By feeding adjustable frequency AC power to the field windings, the magnetic field can be made to rotate, allowing variation in motor or generator speed. This is useful, for instance, for generators used in wind turbines. Additionally, DFIG-based wind turbines offer the ability to control active and reactive power.
Introduction
Doubly fed electrical generators are similar to AC electrical generators, but have additional features which allow them to run at speeds slightly above or below their natural synchronous speed. This is useful for large variable speed wind turbines, because wind speed can change suddenly. When a gust of wind hits a wind turbine, the blades try to speed up, but a synchronous generator is locked to the speed of the power grid and cannot speed up. So large forces are developed in the hub, gearbox, and generator as the power grid pushes back. This causes wear and damage to the mechanism. If the turbine is allowed to speed up immediately when hit by a wind gust, the stresses are lower with the power from the wind gust still being converted to useful electricity.
One approach to allowing wind turbine speed to vary is to accept whatever frequency the generator produces, convert it to DC, and then convert it to AC at the desired output frequency using an inverter. This is common for small house and farm wind turbines. But the inverters required for megawatt-scale wind turbines are large and expensive.
Doubly fed generators are another solution to this problem. Instead of the usual field winding fed with DC, and an armature winding where the generated electricity comes out, there are two three-phase windings, one stationary and one rotating, both separately connected to equipment outside the generator. Thus, the term doubly fed is used for this kind of machines.
One winding is directly connected to the output, and produces 3-phase AC power at the desired grid frequency. The other winding (traditionally called the field, but here both windings can be outputs) is connected to 3-phase AC power at variable frequency. This input power is adjusted in frequency and phase to compensate for changes in speed of the turbine.
Adjusting the frequency and phase requires an AC to DC to AC converter. This is usually constructed from very large IGBT semiconductors. The converter is bidirectional, and can pass power in either direction. Power can flow from this winding as well as from the output winding.
History
With its origins in wound rotor induction motors with multiphase winding sets on the rotor and stator, respectively, which were invented by Nikola Tesla in 1888, the rotor winding set of the doubly fed electric machine is connected to a selection of resistors via multiphase slip rings for starting. However, the slip power was lost in the resistors. Thus means to increase the efficiency in variable speed operation by recovering the slip power were developed. In Krämer (or Kraemer) drives the rotor was connected to an AC and DC machine set that fed a DC machine connected to the shaft of the slip ring machine. Thus the slip power was returned as mechanical power and the drive could be controlled by the excitation currents of the DC machines. The drawback of the Krämer drive is that the machines need to be overdimensioned in order to cope with the extra circulating power. This drawback was corrected in the Scherbius drive where the slip power is fed back to the AC grid by motor generator sets.
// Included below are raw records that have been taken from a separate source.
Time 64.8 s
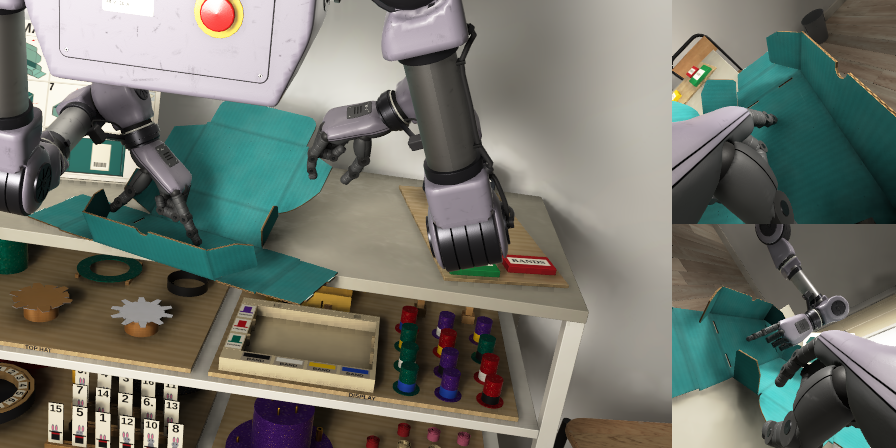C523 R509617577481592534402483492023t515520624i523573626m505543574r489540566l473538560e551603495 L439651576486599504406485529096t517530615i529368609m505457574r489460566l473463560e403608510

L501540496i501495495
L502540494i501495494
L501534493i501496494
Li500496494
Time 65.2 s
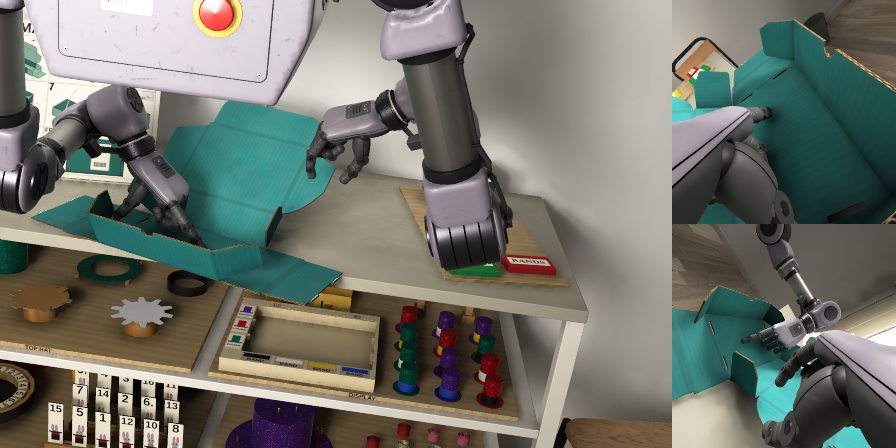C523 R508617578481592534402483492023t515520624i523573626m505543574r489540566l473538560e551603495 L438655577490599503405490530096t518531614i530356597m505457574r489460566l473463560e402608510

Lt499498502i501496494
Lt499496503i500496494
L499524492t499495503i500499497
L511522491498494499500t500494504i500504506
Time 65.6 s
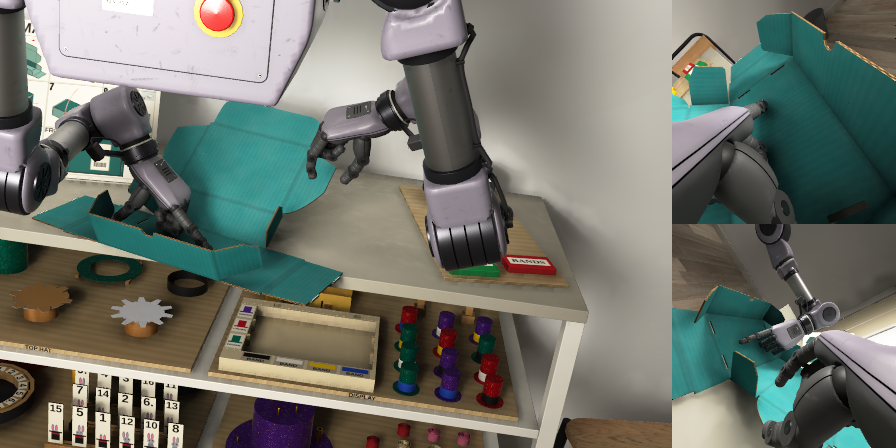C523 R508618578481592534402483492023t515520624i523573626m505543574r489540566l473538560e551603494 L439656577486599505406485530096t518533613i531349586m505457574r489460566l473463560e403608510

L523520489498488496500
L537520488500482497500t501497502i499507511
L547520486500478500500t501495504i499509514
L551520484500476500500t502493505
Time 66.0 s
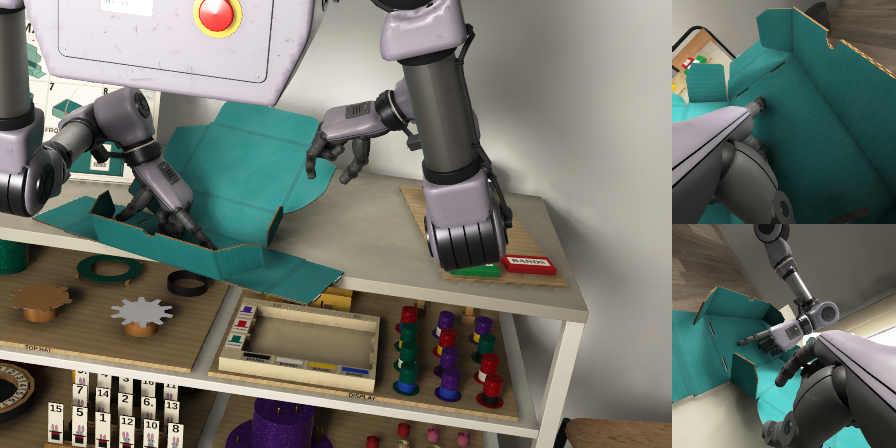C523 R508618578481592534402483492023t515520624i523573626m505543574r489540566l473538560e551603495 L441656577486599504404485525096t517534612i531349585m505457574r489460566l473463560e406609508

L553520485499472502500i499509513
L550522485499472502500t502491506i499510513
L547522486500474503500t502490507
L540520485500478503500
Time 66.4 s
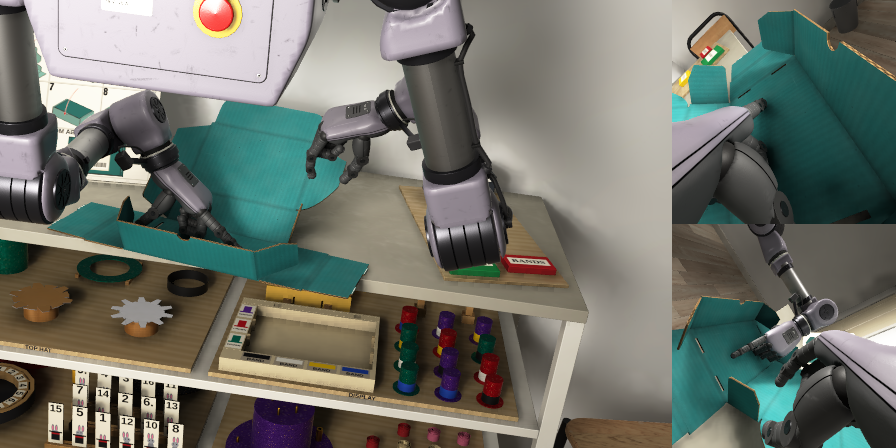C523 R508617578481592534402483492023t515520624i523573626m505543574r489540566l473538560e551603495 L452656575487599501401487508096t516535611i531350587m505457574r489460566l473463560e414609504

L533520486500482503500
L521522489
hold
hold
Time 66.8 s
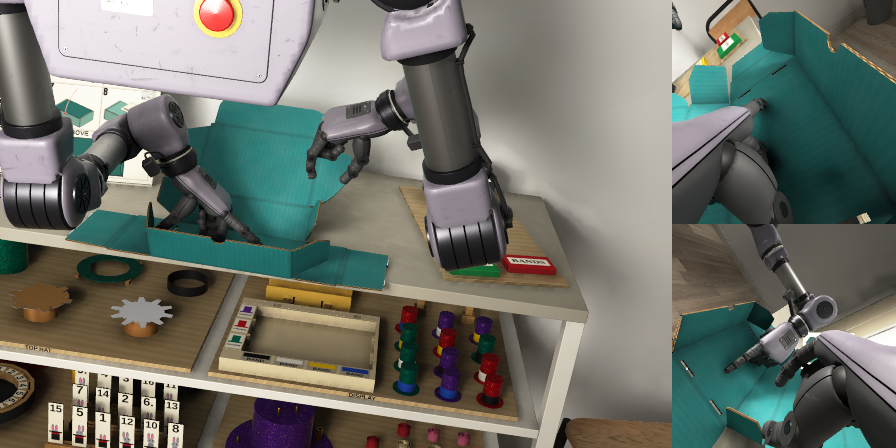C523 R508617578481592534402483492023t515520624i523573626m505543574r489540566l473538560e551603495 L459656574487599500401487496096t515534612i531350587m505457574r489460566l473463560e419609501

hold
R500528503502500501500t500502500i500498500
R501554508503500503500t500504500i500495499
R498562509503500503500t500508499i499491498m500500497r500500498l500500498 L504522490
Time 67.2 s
The rotating machinery used for the rotor supply was heavy and expensive. Improvement in this respect was the static Scherbius drive where the rotor was connected to a rectifier-inverter set constructed first by mercury arc-based devices and later on with semiconductor diodes and thyristors. In the schemes using a rectifier the power flow was possible only out of the rotor because of the uncontrolled rectifier. Moreover, only sub-synchronous operation as a motor was possible.
Another concept using static frequency converter had a cycloconverter connected between the rotor and the AC grid. The cycloconverter can feed power in both directions and thus the machine can be run both sub- and oversynchronous speeds. Large cycloconverter-controlled, doubly fed machines have been used to run single phase generators feeding 16+2⁄3 Hz railway grid in Europe. Cycloconverter powered machines can also run the turbines in pumped storage plants.
Today the frequency changer used in applications up to few tens of megawatts consists of two back to back connected IGBT inverters.
Several brushless concepts have also been developed in order to get rid of the slip rings that require maintenance.
Doubly fed induction generator
Doubly fed induction generator (DFIG), a generating principle widely used in wind turbines. It is based on an induction generator with a multiphase wound rotor and a multiphase slip ring assembly with brushes for access to the rotor windings. It is possible to avoid the multiphase slip ring assembly, but there are problems with efficiency, cost and size. A better alternative is a brushless wound-rotor doubly fed electric machine.
The principle of the DFIG is that stator windings are connected to the grid and rotor winding are connected to the converter via slip rings and back-to-back voltage source converter that controls both the rotor and the grid currents. Thus rotor frequency can freely differ from the grid frequency (50 or 60 Hz). By using the converter to control the rotor currents, it is possible to adjust the active and reactive power fed to the grid from the stator independently of the generator's turning speed. The control principle used is either the two-axis current vector control or direct torque control (DTC). DTC has turned out to have better stability than current vector control especially when high reactive currents are required from the generator.
The doubly fed generator rotors are typically wound with 2 to 3 times the number of turns of the stator. This means that the rotor voltages will be higher and currents respectively lower. Thus in the typical ±30% operational speed range around the synchronous speed, the rated current of the converter is accordingly lower which leads to a lower cost of the converter. The drawback is that controlled operation outside the operational speed range is impossible because of the higher than rated rotor voltage. Further, the voltage transients due to the grid disturbances (three- and two-phase voltage dips, especially) will also be magnified. In order to prevent high rotor voltages (and high currents resulting from these voltages) from destroying the insulated-gate bipolar transistors and diodes of the converter, a protection circuit (called crowbar) is used.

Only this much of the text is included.